In 1814 he presented himself to a commanding officer at Fort Wayne, Detroit, and announced that he would fight no more. For his valor he was made leader of a Red Cedar band of Shiawassee Chippewa Indians which was no outstanding position, but he did take the title of Chief. His settlement was in the vicinity of the town which now bears his name, but the smallpox and cholera epidemic in the 1830's wiped out most of that tribe, and he became a wanderer, eventually making the Shimnecon area his residence.

He was said to have had four wives in his lifetime. He is remembered by the early settlers as always ready to boast of his exploits and always ready for a free handout. He made his appearance at temperance picnics or any gala occasion attended by eight to twelve young ragged and dirty Indians all of whom he claimed as his children. An article published in a Portland Observer of 1873 gives the following account of his death and burial: "On a bleak day on the sixth of December of 1858, a small train of Indians entered DeWitt, a village of Clinton County Michigan, having with them drawn upon a hand sled the remains of an old chief of the tribe of the Ottawas. The body was that of Okemos and they who accompanied it were his only kindred. They had brought it from five miles northeast of DeWitt where he had died the previous day.

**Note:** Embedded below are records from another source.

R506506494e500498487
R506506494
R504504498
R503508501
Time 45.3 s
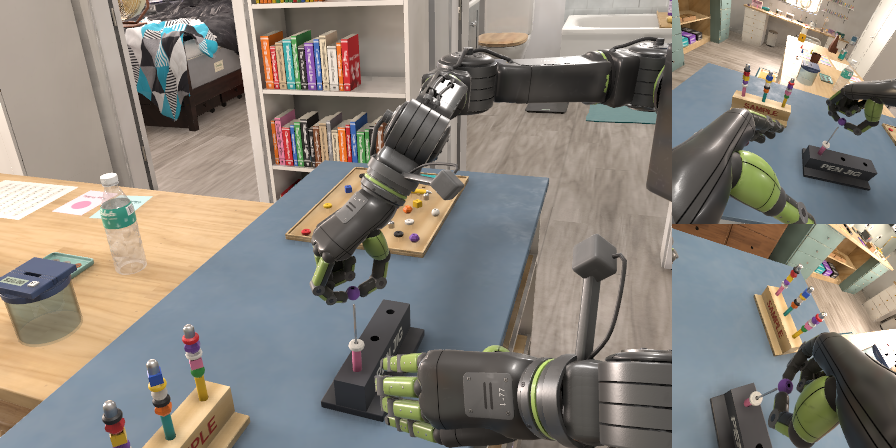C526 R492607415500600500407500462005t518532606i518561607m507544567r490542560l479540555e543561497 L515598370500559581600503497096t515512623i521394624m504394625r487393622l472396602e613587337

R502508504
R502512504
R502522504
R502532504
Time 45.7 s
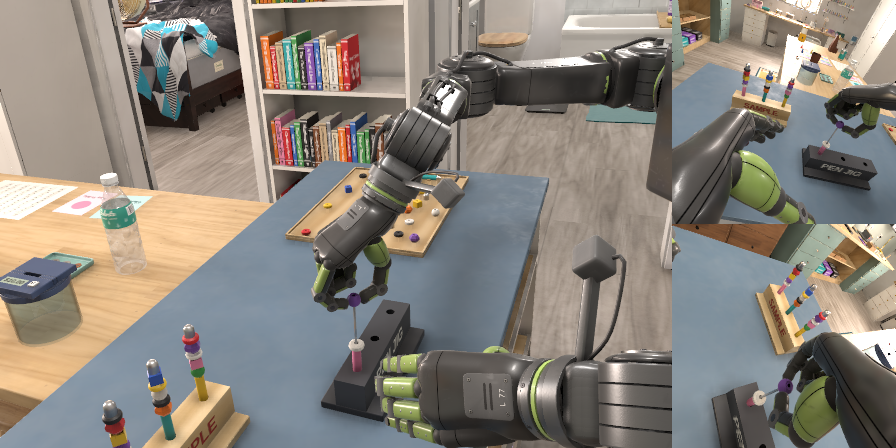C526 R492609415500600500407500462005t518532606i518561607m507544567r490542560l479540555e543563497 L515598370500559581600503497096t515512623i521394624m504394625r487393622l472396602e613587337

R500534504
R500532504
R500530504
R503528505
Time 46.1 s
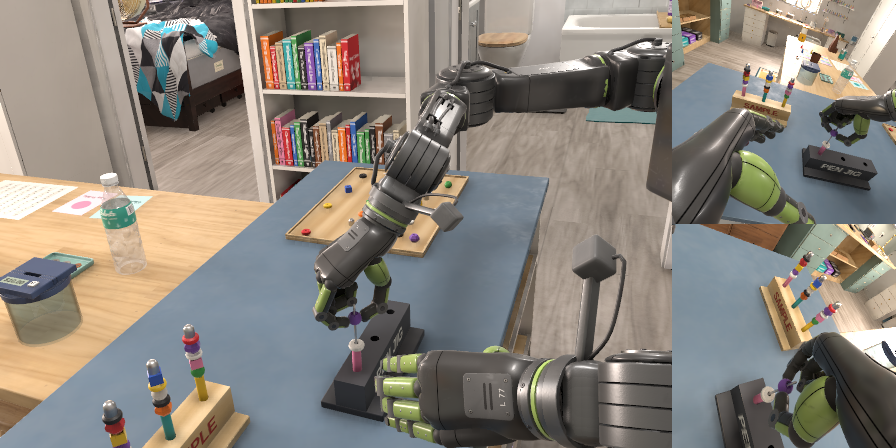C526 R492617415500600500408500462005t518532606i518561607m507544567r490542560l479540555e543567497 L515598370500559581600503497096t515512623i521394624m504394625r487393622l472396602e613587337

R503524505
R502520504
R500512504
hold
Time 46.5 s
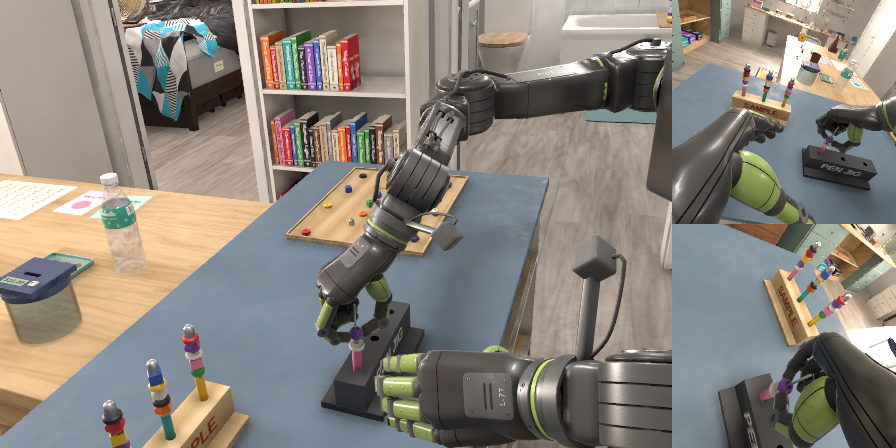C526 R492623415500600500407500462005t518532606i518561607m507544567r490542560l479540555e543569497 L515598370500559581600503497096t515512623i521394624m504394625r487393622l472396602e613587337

They bought tobacco and filled the pouch, powder for the horn and bullets for the bag. They bought also, contrary to the usual custom of their race, a coffin in which they placed the remains and then took up their silent march toward the Indian village of Shimnecon on the Grand River, twenty-four miles below Lansing, the principal residence of the Chief.

"Hall Ingalls tells an entirely different story and inasmuch as he was known to be a friend of Chief Okemos and even spoke the Indian language and was working on the mission house in Shimnecon at the time, his version cannot be disregarded. He claims that Okemos died there after an illness of several days, and he was asked to bury the Chief.

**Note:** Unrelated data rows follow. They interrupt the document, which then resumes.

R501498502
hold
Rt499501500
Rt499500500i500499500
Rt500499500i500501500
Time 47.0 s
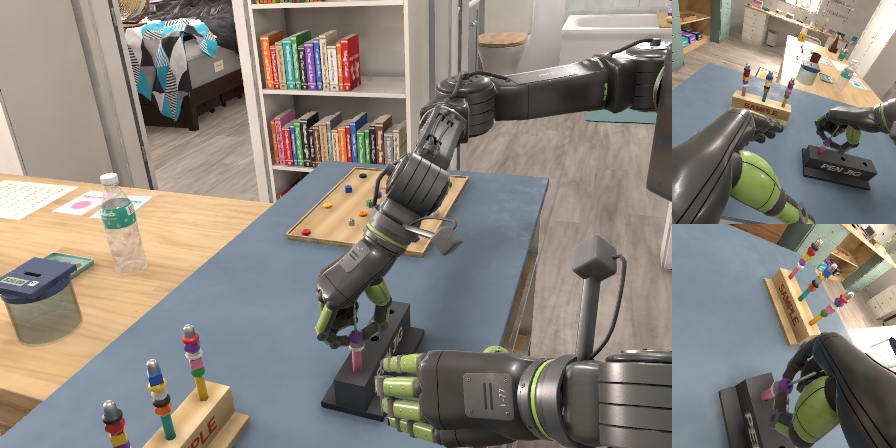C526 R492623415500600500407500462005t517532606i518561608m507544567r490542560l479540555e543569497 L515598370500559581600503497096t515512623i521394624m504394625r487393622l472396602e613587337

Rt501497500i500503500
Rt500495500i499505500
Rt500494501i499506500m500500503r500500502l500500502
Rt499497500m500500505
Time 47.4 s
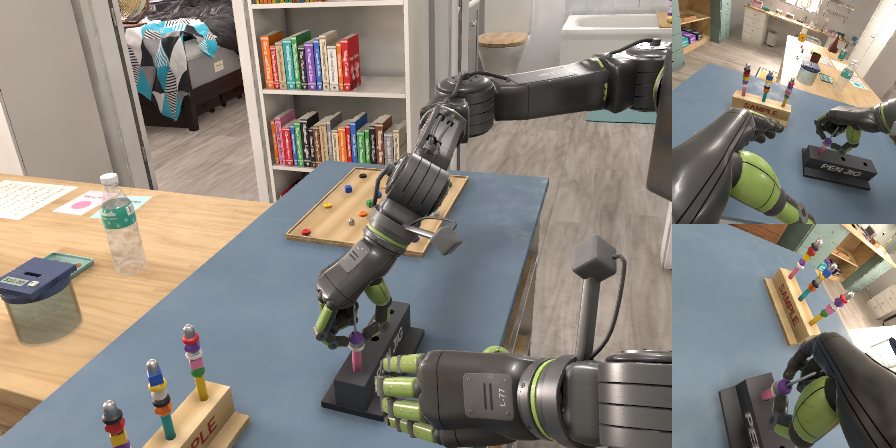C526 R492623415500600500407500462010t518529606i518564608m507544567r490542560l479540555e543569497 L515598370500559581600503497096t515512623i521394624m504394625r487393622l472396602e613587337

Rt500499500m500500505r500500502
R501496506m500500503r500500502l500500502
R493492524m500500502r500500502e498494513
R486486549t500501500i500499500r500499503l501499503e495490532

A direct quote from a newspaper article follows though it is not documented for date or name: "The grave the Indians dug was larger than usual, for it had to hold the personal effects of the chief as well. It was four feet deep, seven feet long and four wide. Mr. Ingalls had the Indians gather bark, a floor was laid on the bottom and the grave was also sided up with bark. It was co close to the hut where the remains were lying that but few steps were required. The body was lowered and then covered with blankets. Blankets were placed under the head so that the August sun fell full upon the face. At the Chief's right were his two guns. At his left his tomahawks, scalping knives, and other personal effects were placed, and over the whole went another blanket as a shroud. Bark was then laid over the whole and the grave was filled with earth."

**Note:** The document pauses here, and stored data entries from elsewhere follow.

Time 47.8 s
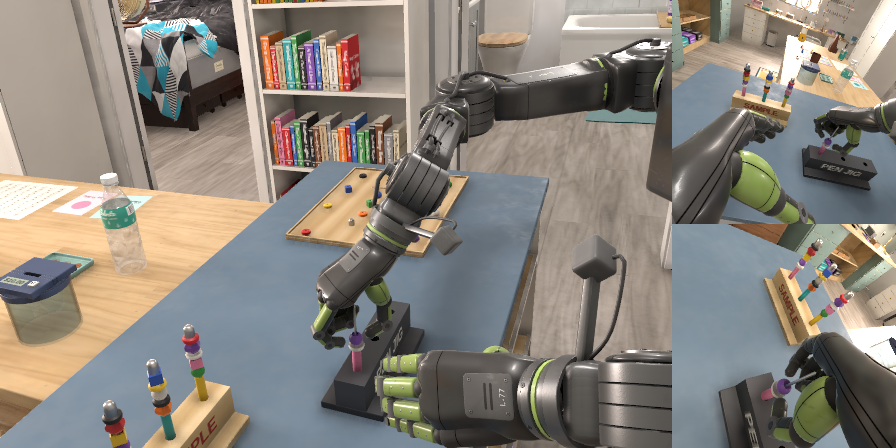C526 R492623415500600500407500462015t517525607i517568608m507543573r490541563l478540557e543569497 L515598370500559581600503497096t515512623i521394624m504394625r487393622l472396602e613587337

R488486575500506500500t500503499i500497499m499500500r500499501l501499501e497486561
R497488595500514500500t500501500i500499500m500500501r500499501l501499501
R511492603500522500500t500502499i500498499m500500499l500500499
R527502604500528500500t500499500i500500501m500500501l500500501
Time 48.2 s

Referring to the Indian grave-yard in the village, Almeron Newman remarks:  "I must say something more of the Indians, and of the service they were to us in that early day.  I said their burying-ground was on the spot where the foundry stands now.  We made a cow-yard at that point, and Elisha Newman fenced the grave-yard, so the cattle could not injure the graves.  When the Indians found out what had been done, they seemed utterly unable to express their gratitude for the kindness, and they were ever afterwards our fast friends.  They came every year as  long as they remained in the country, burned whiskey on the graves, and performed other equally strange ceremonies.  The Indians were greatly of service to us in bringing to us venison, fish, etc., which they were glad to exchange for flour, pork, or money."  

There were also, on the bluffs overlooking the north bank of the Looking Glass, several so-called ancient mounds, of which faint traces are to be observed at this day.  Curious investigators claim to have penetrated these mounds, and report says they found numerous skeletons of people seemingly of far greater stature than the average modern man.  Whatever the mounds may have been, or whatever the stories about them, they were doubtless only a few of the many similar constructions alleged to have been observed all along the shores of the river in the Grand River valley by the early comers into Michigan.